Premier Wen names inflation, overheating as key risks

March 6, 2008 - 0:0

China's Premier Wen Jiabao said the government must do more to rein in lending and curb inflation in the world's fastest-growing major economy, a sign the central bank may raise interest rates for the seventh time in a year.

``Financial controls need to be strengthened, and the excessively fast growth in money supply and lending should be curbed,'' Wen told almost 3,000 lawmakers in his two-hour report to the National People's Congress in Beijing Monday.
Wen, embarking on a second five-year term, said overheating remains the government's biggest challenge even as a global slowdown threatens export demand.
China's stocks fell on concern the central bank will raise borrowing costs or bank reserve requirements to tame inflation that's at an 11-year high.
``They want to bring down inflation without killing growth,'' said Leslie Phang, Singapore-based head of investment at Schroders Private Clients. ``Interest rates will likely be raised, but not at the pace of 2007.'' The CSI 300 Index closed down 0.9 percent in Shanghai.
China aims to cap this year's inflation rate at 4.8 percent, the same pace as in 2007, and prevent a shift ``to overheating from relatively fast growth,'' the premier said.
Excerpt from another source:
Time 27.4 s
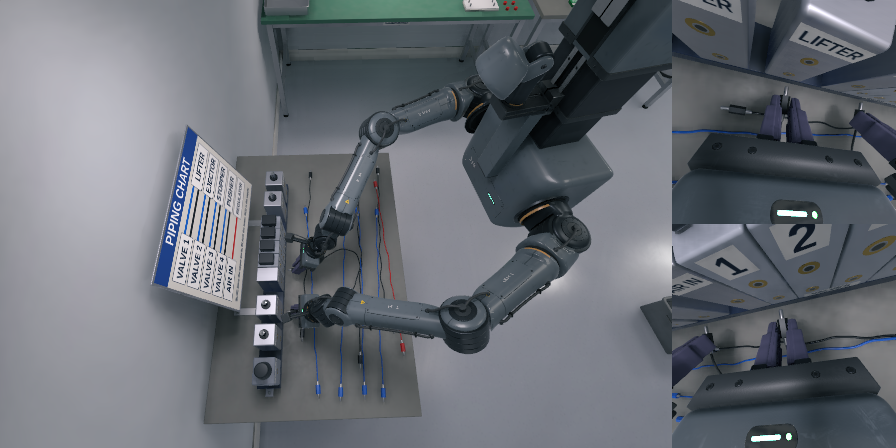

Inflation was 7.1 percent in January as food and fuel costs surged.
------Global growth
Wen set an 8 percent growth target for 2008, in line with the nation's five-year plan.
Rising global ``uncertainties'' include the U.S. subprime crisis, the weak dollar, and high oil and grain prices, the premier said. Liu Mingkang, chairman of the China Banking Regulatory Commission, and Vice Commerce Minister Wei Jianguo expressed concern at the outlook for China's exports.
The economy expanded 11.4 percent in 2007, the fastest pace in 13 years, and accounted for 20 percent of global growth, according to an International Monetary Fund estimate. The IMF expects world growth to slow this year on tighter credit and the housing slump in the U.S.
Soaring food costs hurt the 300 million people estimated by the World Bank to be living in poverty in China. The government has imposed price controls on staples such as meat, eggs and noodles, and Ma Kai, the chairman of the top economic planning agency, said today that a freeze on energy prices will stay for the ``near term.''
China should raise rates to curb inflation and prevent asset bubbles, Justin Lin Yifu, the World Bank's next chief economist said yesterday. Inflation is outpacing returns on bank deposits, fueling property and stock investment.
----------Property, stocks
Property prices rose in December at the fastest pace since at least 2005. After retreating 15 percent this year, the CSI 300 Index has still more than doubled since the start of 2007.
China will increase welfare payments to help shield the poor from soaring food costs, according to Wen's report. The central government plans a 31 percent increase in spending on agriculture and farmers in 2008 from a year earlier, a boost to rural incomes that are a third of those in the cities.
The premier has unexpected extra cash to prime the economy if necessary. Fiscal revenue was 16.4 percent, or 724 billion yuan ($101 billion) higher than targeted last year, Wen said.
The government forecasts a 14 percent increase in revenue this year, Finance Minister Xie Xuren said in a separate report.
-------`Tight monetary policy'
China will maintain a ``tight'' monetary policy, use reserve requirements and bill sales to soak up cash, make ``appropriate use'' of interest rates, and increase the yuan's flexibility, Wen said.
``The rhetoric is still of a `tight' bias but he also emphasized that the external environment has become more complicated and that there are downside risks,'' said Wang Qing, chief China economist at Morgan Stanley in Hong Kong. ``They are striking a delicate balance.''
Wang said he doesn't expect any rate increases this year ``but I also realize this is a close call.'' China's key lending and deposit rates are 7.47 percent and 4.14 percent. Banks are required to set aside 15 percent of deposits as reserves.
``I suspect China will relax controls in the second half as the outlook, including exports, becomes more uncertain,'' said Liao Qun, chief economist at Citic Ka Wah Bank in Hong Kong. ``But if growth continues to be fast and inflation surprises on the upside, they will need to raise rates.''
The government has allowed faster gains in the yuan this year, cutting import costs and pushing up export prices, after a record trade surplus pumped $262 billion into the financial system in 2007.
The currency has risen almost 3 percent versus the U.S. dollar, after gaining 7 percent last year. It closed today at 7.1081 versus the dollar, near the highest level since a fixed exchange rate was scrapped in 2005.
China's expansion may slow to 10.5 percent in 2008 as export demand weakens, according to the State Council Development and Research Center. Liao Qun, chief economist at Citic Ka Wah Bank in Hong Kong, expects 9.8 percent growth.
The central government today forecast a 2008 budget deficit of 180 billion yuan, a narrowing from last year's 200 billion yuan gap.